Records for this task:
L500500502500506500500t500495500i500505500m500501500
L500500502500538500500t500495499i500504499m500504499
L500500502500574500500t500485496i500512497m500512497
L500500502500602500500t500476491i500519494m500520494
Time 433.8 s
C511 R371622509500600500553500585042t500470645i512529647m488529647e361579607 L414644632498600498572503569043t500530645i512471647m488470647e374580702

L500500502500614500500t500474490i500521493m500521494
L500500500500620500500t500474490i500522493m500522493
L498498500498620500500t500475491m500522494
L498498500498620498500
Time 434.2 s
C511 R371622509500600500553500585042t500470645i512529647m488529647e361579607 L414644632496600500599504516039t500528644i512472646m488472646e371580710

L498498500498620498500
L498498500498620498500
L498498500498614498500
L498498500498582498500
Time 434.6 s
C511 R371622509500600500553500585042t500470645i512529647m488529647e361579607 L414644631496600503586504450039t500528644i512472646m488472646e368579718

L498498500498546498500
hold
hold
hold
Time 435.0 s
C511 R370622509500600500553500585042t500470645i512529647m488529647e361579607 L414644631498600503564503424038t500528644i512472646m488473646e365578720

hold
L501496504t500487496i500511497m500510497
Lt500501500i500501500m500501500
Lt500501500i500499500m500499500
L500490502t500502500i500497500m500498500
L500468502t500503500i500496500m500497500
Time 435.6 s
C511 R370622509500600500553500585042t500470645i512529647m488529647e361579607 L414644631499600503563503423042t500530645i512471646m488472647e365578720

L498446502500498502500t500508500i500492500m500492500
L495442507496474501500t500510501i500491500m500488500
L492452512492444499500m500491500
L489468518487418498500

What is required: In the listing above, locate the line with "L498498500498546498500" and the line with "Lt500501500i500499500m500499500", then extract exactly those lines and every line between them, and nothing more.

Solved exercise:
L498498500498546498500
hold
hold
hold
Time 435.0 s
C511 R370622509500600500553500585042t500470645i512529647m488529647e361579607 L414644631498600503564503424038t500528644i512472646m488473646e365578720

hold
L501496504t500487496i500511497m500510497
Lt500501500i500501500m500501500
Lt500501500i500499500m500499500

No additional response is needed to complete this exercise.